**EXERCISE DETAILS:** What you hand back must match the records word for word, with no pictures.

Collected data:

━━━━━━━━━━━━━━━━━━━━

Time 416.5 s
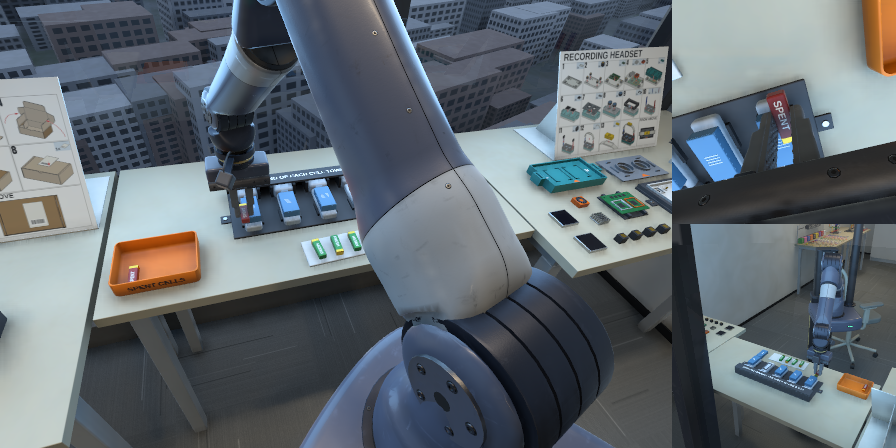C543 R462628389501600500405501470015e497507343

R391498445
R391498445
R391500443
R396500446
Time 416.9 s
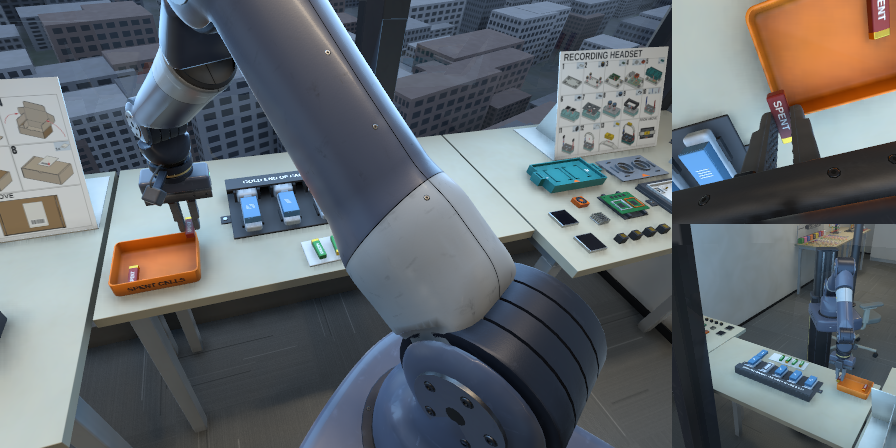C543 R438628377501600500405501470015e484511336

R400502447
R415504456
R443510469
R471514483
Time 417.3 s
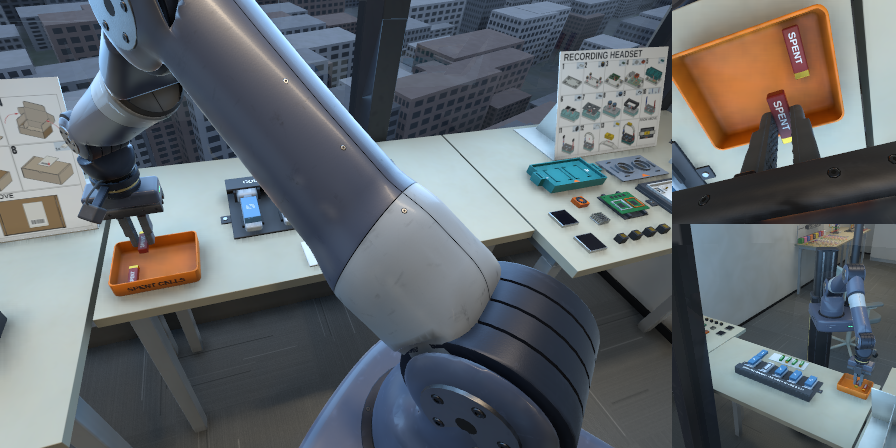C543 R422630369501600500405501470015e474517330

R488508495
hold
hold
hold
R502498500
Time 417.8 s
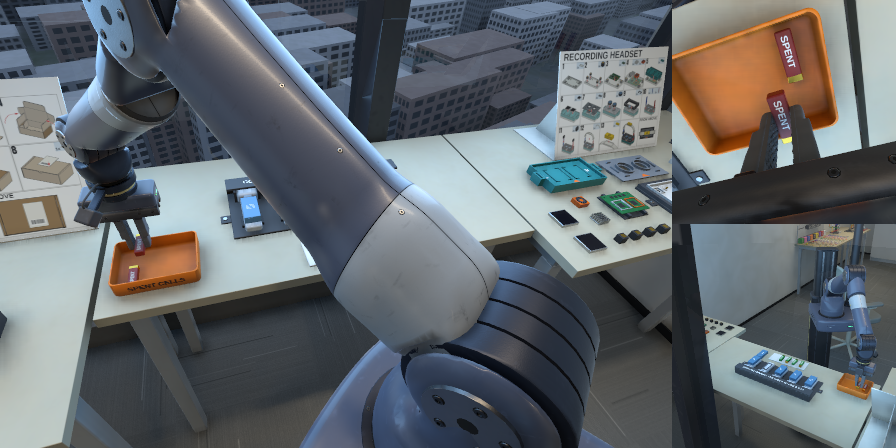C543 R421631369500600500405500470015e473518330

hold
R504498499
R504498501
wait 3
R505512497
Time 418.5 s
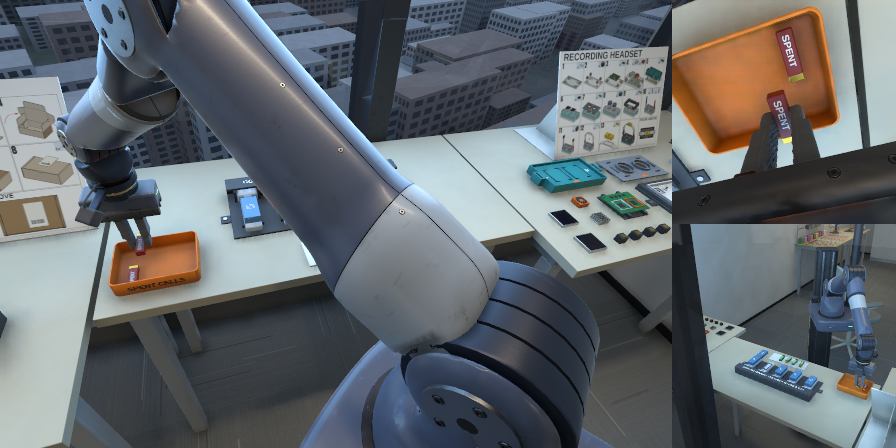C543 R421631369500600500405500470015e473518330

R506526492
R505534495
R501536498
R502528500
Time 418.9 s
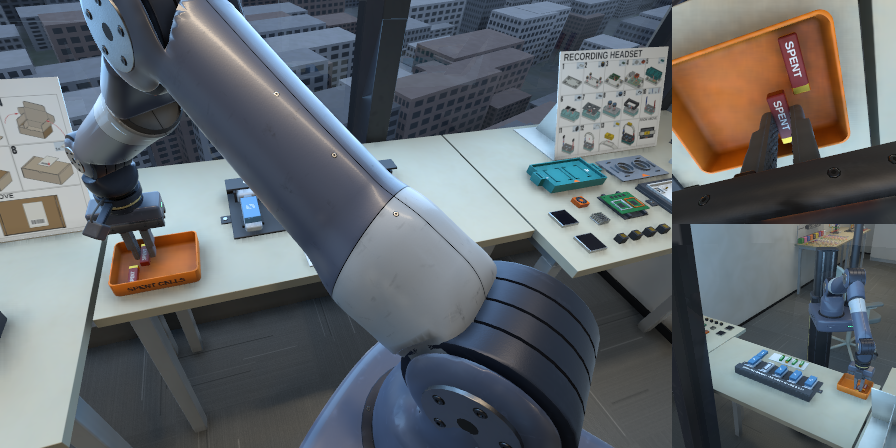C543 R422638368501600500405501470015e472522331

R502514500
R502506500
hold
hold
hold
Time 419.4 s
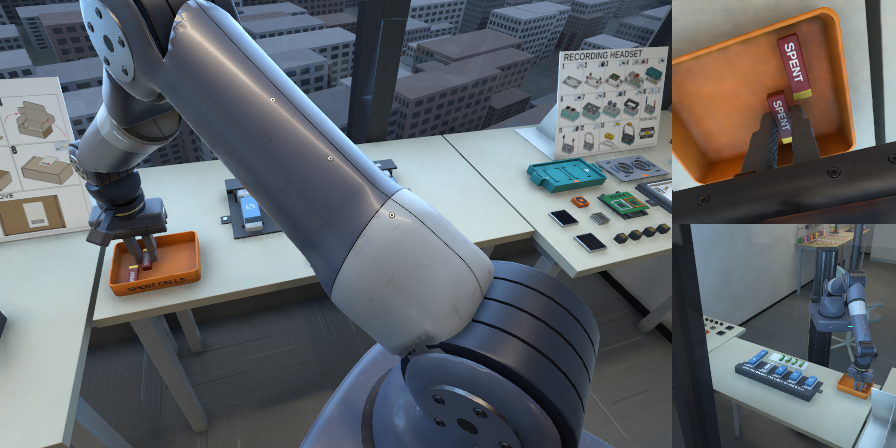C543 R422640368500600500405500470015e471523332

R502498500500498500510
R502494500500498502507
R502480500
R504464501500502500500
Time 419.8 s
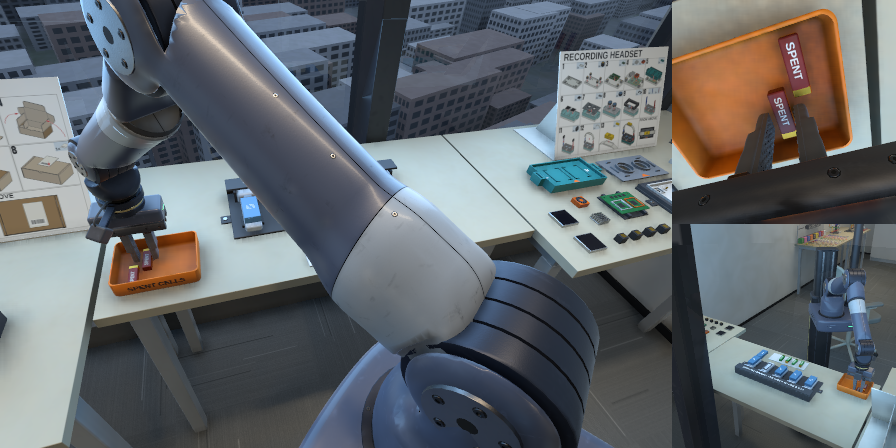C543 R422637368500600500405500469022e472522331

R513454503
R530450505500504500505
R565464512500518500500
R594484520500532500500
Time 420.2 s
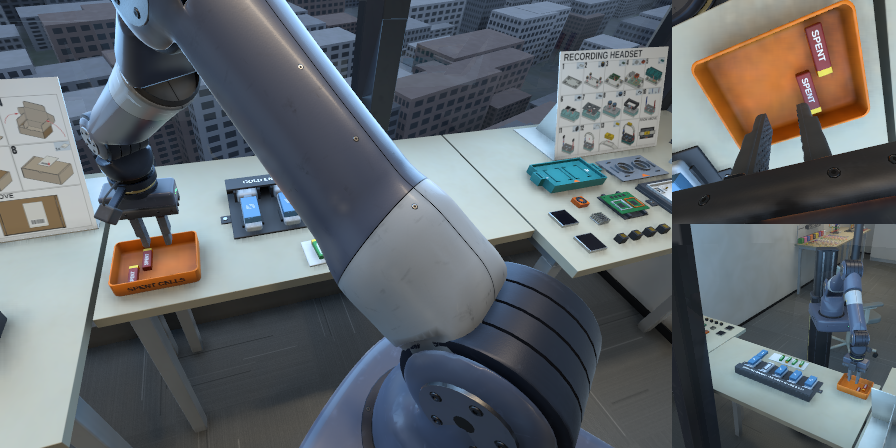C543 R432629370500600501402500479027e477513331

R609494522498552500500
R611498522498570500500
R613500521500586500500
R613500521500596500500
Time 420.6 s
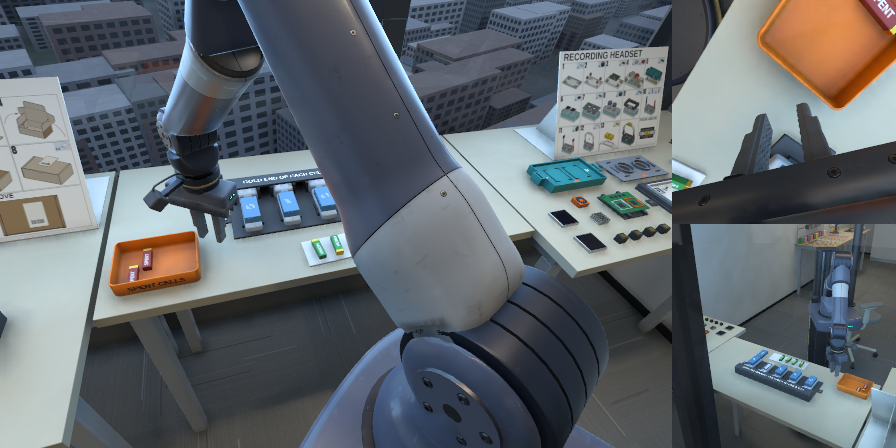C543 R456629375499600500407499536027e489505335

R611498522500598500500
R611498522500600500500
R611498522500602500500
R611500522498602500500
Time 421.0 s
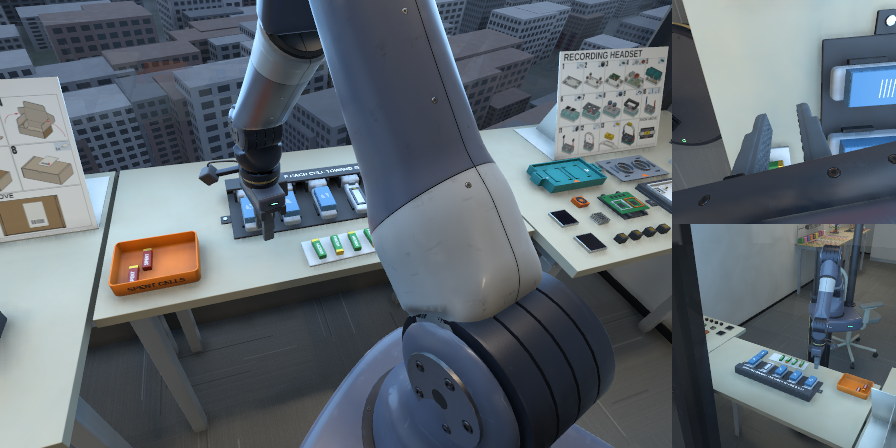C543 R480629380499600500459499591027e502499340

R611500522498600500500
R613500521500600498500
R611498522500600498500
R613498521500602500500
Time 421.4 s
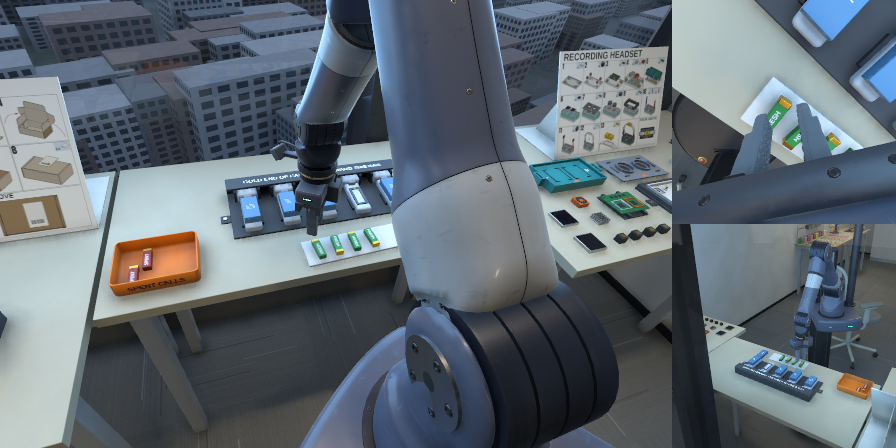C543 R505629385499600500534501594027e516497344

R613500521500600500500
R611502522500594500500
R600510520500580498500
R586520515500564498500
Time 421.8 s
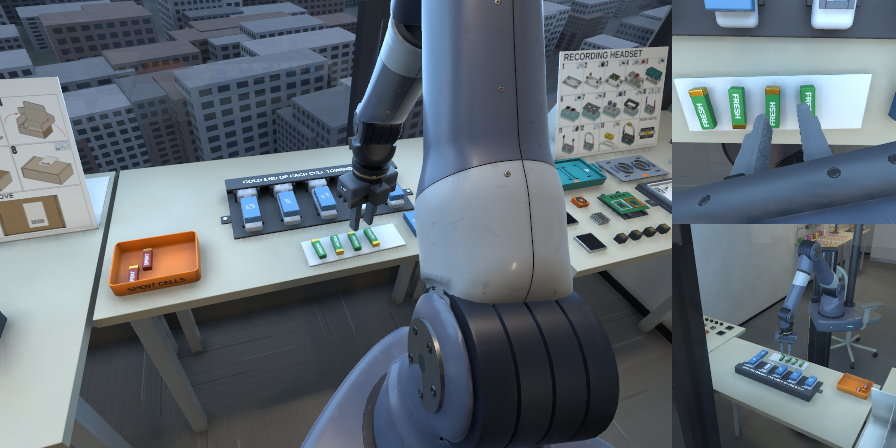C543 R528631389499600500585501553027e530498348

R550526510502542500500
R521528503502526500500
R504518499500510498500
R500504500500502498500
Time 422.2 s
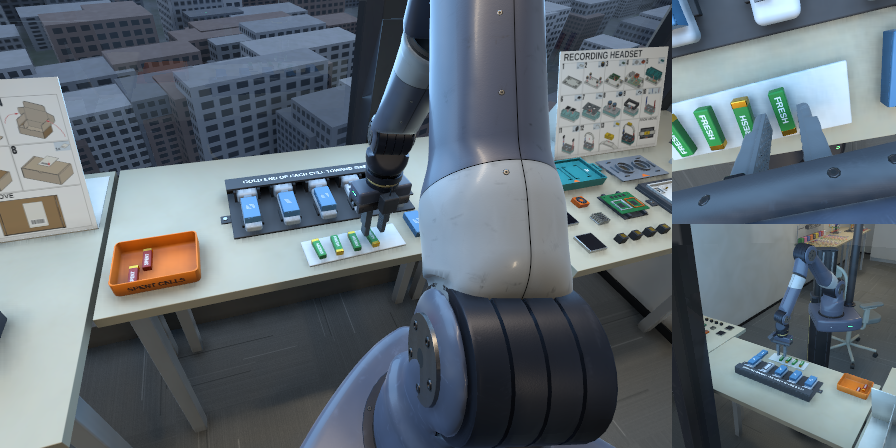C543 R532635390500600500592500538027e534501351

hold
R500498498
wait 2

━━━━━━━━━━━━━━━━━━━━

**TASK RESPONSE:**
Time 416.5 s
C543 R462628389501600500405501470015e497507343

R391498445
R391498445
R391500443
R396500446
Time 416.9 s
C543 R438628377501600500405501470015e484511336

R400502447
R415504456
R443510469
R471514483
Time 417.3 s
C543 R422630369501600500405501470015e474517330

R488508495
hold
hold
hold
R502498500
Time 417.8 s
C543 R421631369500600500405500470015e473518330

hold
R504498499
R504498501
wait 3
R505512497
Time 418.5 s
C543 R421631369500600500405500470015e473518330

R506526492
R505534495
R501536498
R502528500
Time 418.9 s
C543 R422638368501600500405501470015e472522331

R502514500
R502506500
hold
hold
hold
Time 419.4 s
C543 R422640368500600500405500470015e471523332

R502498500500498500510
R502494500500498502507
R502480500
R504464501500502500500
Time 419.8 s
C543 R422637368500600500405500469022e472522331

R513454503
R530450505500504500505
R565464512500518500500
R594484520500532500500
Time 420.2 s
C543 R432629370500600501402500479027e477513331

R609494522498552500500
R611498522498570500500
R613500521500586500500
R613500521500596500500
Time 420.6 s
C543 R456629375499600500407499536027e489505335

R611498522500598500500
R611498522500600500500
R611498522500602500500
R611500522498602500500
Time 421.0 s
C543 R480629380499600500459499591027e502499340

R611500522498600500500
R613500521500600498500
R611498522500600498500
R613498521500602500500
Time 421.4 s
C543 R505629385499600500534501594027e516497344

R613500521500600500500
R611502522500594500500
R600510520500580498500
R586520515500564498500
Time 421.8 s
C543 R528631389499600500585501553027e530498348

R550526510502542500500
R521528503502526500500
R504518499500510498500
R500504500500502498500
Time 422.2 s
C543 R532635390500600500592500538027e534501351

hold
R500498498
wait 2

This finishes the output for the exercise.